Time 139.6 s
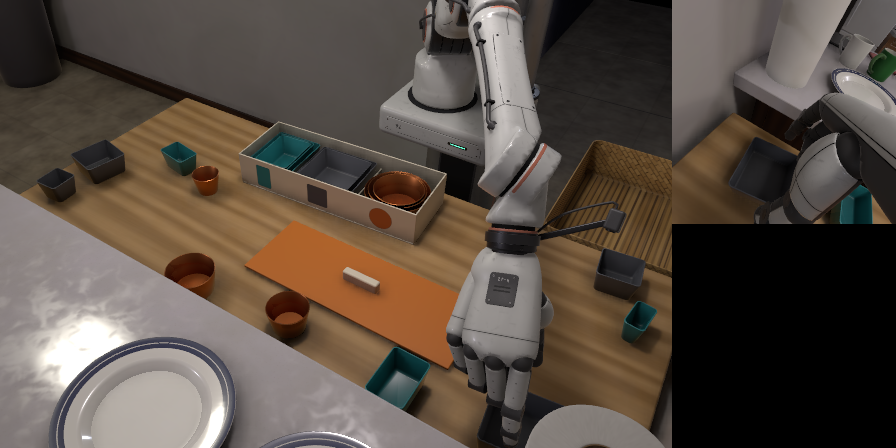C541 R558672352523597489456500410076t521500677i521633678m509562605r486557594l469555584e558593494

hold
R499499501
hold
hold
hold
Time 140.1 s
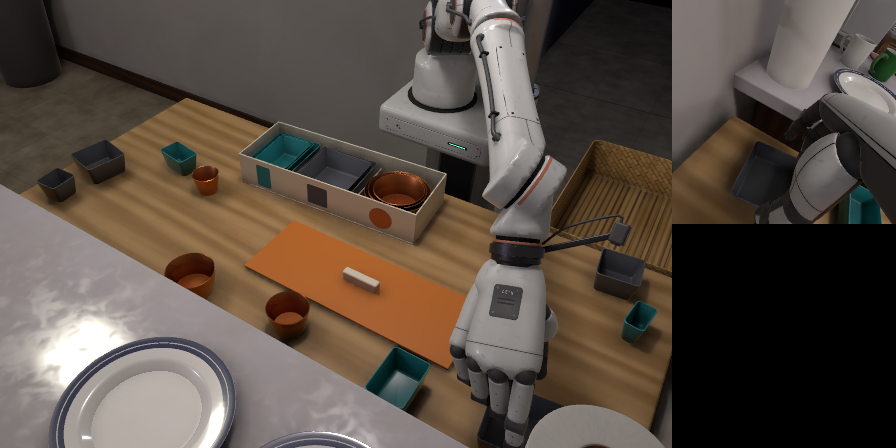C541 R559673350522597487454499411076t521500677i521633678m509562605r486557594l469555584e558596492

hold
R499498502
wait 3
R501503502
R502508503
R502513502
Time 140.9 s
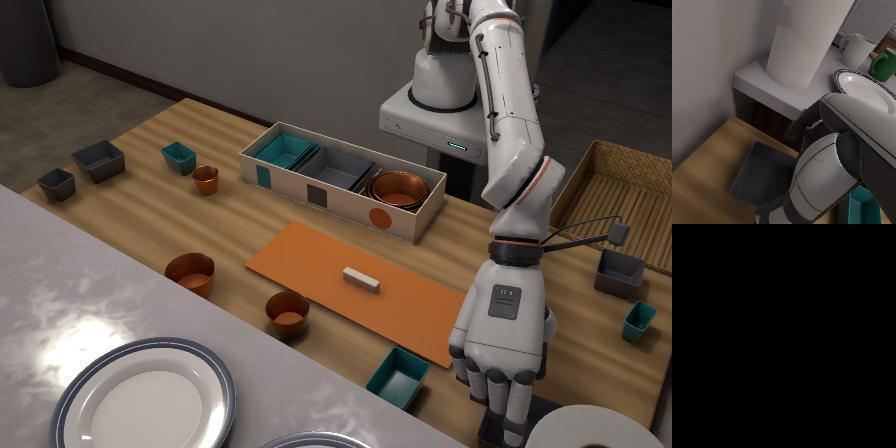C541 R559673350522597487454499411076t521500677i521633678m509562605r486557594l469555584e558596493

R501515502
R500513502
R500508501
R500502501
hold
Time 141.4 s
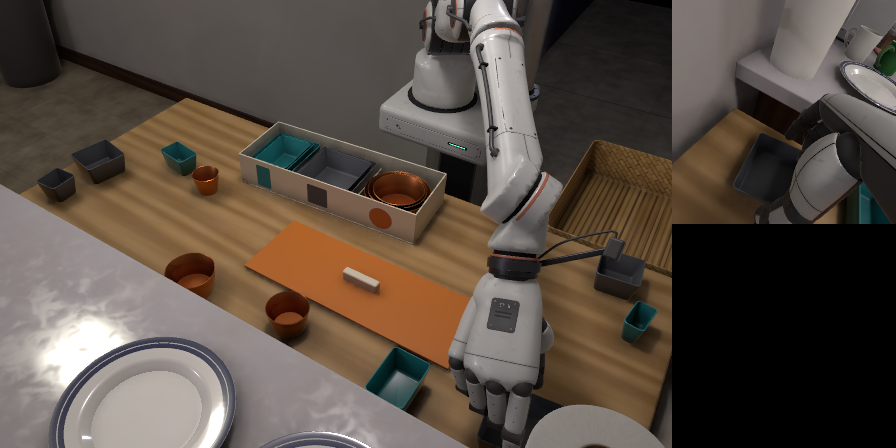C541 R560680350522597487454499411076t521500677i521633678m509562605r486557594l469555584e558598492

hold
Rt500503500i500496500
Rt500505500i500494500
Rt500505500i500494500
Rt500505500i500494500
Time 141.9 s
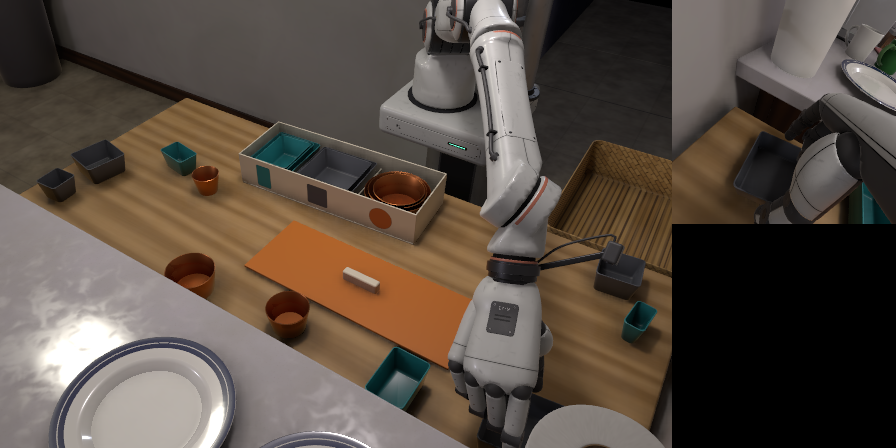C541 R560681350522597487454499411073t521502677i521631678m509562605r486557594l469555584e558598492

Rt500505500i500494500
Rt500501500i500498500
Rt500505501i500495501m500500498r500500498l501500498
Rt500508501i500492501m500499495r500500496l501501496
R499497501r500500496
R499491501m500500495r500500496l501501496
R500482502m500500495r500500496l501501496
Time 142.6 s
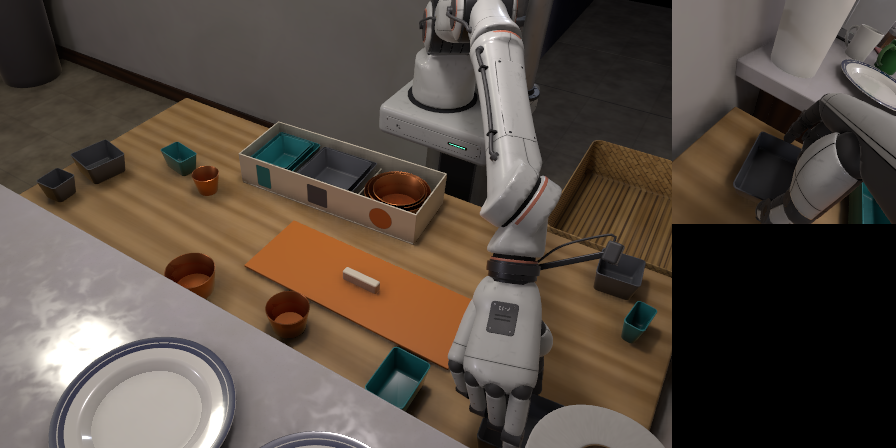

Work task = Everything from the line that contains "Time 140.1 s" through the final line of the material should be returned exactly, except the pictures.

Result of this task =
Time 140.1 s
C541 R559673350522597487454499411076t521500677i521633678m509562605r486557594l469555584e558596492

hold
R499498502
wait 3
R501503502
R502508503
R502513502
Time 140.9 s
C541 R559673350522597487454499411076t521500677i521633678m509562605r486557594l469555584e558596493

R501515502
R500513502
R500508501
R500502501
hold
Time 141.4 s
C541 R560680350522597487454499411076t521500677i521633678m509562605r486557594l469555584e558598492

hold
Rt500503500i500496500
Rt500505500i500494500
Rt500505500i500494500
Rt500505500i500494500
Time 141.9 s
C541 R560681350522597487454499411073t521502677i521631678m509562605r486557594l469555584e558598492

Rt500505500i500494500
Rt500501500i500498500
Rt500505501i500495501m500500498r500500498l501500498
Rt500508501i500492501m500499495r500500496l501501496
R499497501r500500496
R499491501m500500495r500500496l501501496
R500482502m500500495r500500496l501501496
Time 142.6 s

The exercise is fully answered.